Besides, t’wasn’t fair to ask me to pay; the times were so awfully bad.
He felt discontent at not getting his rent and he shook his big head with a frown.
Says he, “I’ll take half,” but says I with a laugh, “Do you want your (‘Lobbyists’) old lobby washed down?”

The traditional Irish folk-song “Do You Want Your Old Lobby Washed Down” appears to have first originated on the borders of counties Tipperary and Cork. Traditionally, ‘washing down a lobby’ was an alternative method of payment of your rent if money was scarce; the equivalent in later years of washing dishes at a restaurant, should you find yourself unable to afford your already consumed meal.

In the lyrics of this old song these words, depending on your particular mindset, are seen as perhaps being an intended double entendre. (‘Double Entendre’, meaning a figure of speech in which a phrase could be misunderstood to be somewhat risqué.)

Waste1

New Recycling Regulation

Increased Recycling Charges
The Minister for Privatising Irish Water, Tipperary’s most ambitious Mr Alan Kelly, has signed off on plans to make people pay for every kilo of waste they produce; including the contents of our green bins. Most of us I suspect have been notified about this fact over the past seven days, with correspondence arriving from our waste disposal companies.

It would appear that not only is Mr Kelly looking for his own P45, but also seeking P45’s for his Fine Gael and other Labour Party colleagues in the forth coming general election.

Mr Kelly and his Labour / Fine Gael colleagues are being adamant on the doorsteps, that they never increased taxes on the Irish people during their soon to end term in office. Flat Taxes, introduced during a period of austerity, i.e. like Water Charges, Property Charges, Bin Charges and now the promised new Increased Recycling Charges, forced on people with no ability to pay, it seems are simply that, “Charges” not taxes. (Thank God the elderly got that €3 per week in their Old Age Pensions.)

Lobbyists or Government, who is to blame?
Was Mr Kelly advised to break this news before a general election by his loaned advisor Mr Cónán O’Broin or by his permanent adviser Mr Jim McGrath, latter reportedly earning jointly some €159,000, or did he just decide to ‘blab’ without their knowledge? So who is behind this new tax increase being imposed on the Irish people, including working people, families and communities? Was it ‘Lobbyists’ representing Waste Disposal Companies wearing a track in Mr Kelly’s plush carpeted office or was it our present coalition cabinet desperately seeking something that could take another tax hike? Lets face it, further taxing on the now essential motor vehicle would have been out of the question.

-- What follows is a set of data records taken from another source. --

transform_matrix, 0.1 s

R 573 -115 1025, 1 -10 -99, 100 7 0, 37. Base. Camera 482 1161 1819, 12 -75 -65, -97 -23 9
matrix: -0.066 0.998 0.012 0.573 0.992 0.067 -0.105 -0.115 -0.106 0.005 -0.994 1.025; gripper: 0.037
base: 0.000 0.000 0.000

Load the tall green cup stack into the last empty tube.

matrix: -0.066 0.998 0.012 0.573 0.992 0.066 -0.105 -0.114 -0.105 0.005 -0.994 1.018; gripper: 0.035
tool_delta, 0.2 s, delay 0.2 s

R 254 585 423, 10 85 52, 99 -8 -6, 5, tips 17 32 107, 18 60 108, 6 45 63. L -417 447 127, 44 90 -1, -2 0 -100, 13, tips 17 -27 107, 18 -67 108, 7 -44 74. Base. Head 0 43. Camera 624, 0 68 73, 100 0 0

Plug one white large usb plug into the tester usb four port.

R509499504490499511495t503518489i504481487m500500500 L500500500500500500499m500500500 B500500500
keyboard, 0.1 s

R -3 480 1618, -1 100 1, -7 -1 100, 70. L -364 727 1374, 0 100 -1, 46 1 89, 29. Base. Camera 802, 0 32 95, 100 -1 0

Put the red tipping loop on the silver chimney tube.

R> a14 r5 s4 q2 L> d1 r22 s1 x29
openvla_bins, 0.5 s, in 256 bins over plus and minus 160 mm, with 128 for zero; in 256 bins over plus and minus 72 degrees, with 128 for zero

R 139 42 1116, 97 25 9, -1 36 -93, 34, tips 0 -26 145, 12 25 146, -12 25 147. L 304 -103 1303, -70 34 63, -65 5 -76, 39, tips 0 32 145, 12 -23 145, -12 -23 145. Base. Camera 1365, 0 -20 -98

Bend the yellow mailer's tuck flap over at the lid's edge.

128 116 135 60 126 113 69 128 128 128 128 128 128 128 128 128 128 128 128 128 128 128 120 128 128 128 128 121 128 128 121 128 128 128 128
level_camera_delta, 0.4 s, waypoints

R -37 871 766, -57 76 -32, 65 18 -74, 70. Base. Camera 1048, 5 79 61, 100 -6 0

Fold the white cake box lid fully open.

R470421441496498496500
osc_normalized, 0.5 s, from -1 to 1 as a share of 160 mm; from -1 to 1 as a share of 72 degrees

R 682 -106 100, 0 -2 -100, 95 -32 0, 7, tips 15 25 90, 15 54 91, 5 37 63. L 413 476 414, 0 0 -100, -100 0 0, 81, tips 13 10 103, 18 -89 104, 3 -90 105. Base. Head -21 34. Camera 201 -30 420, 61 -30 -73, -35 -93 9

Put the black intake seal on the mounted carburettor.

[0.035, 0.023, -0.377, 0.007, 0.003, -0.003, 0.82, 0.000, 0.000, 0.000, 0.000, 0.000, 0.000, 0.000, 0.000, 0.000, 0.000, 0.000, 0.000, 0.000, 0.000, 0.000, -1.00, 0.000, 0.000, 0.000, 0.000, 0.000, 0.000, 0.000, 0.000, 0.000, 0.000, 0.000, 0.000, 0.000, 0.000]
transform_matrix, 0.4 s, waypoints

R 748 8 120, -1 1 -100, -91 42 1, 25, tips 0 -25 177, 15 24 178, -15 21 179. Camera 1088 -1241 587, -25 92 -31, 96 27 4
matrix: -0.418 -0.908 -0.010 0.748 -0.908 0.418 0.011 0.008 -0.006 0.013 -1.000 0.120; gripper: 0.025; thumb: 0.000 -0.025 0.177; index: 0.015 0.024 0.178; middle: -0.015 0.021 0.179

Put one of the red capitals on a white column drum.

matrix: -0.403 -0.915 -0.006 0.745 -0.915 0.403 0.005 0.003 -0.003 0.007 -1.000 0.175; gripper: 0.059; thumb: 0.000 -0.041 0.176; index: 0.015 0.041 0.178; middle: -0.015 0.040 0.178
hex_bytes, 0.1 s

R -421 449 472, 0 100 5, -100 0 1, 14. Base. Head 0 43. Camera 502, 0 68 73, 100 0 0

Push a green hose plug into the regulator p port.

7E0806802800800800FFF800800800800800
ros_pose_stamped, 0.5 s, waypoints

The plain answer to the above is “I don’t know”, but Mr Kelly does, so ask him yourself when he next appears on your doorstep canvassing. Tomorrow you will be told that this new increased Recycling Charge is a ruse to create long term rural employment.

One thing we do know down here in rural Ireland; where the buses no longer run and where rural doctors no longer wish to function; the black bags of household rubbish will soon begin to reappear, dumped smugly after dark once again on our rural mountainsides, our rural back lanes and in our uninhabited bog lands.

What has rural Ireland done that they have been neglected, abandoned and deserted by this Labour / Fine Gael Government?  In the words of an old Irish curse / hex and addressed to Mr Kelly ; “Sir, May you find the bees but never the honey.”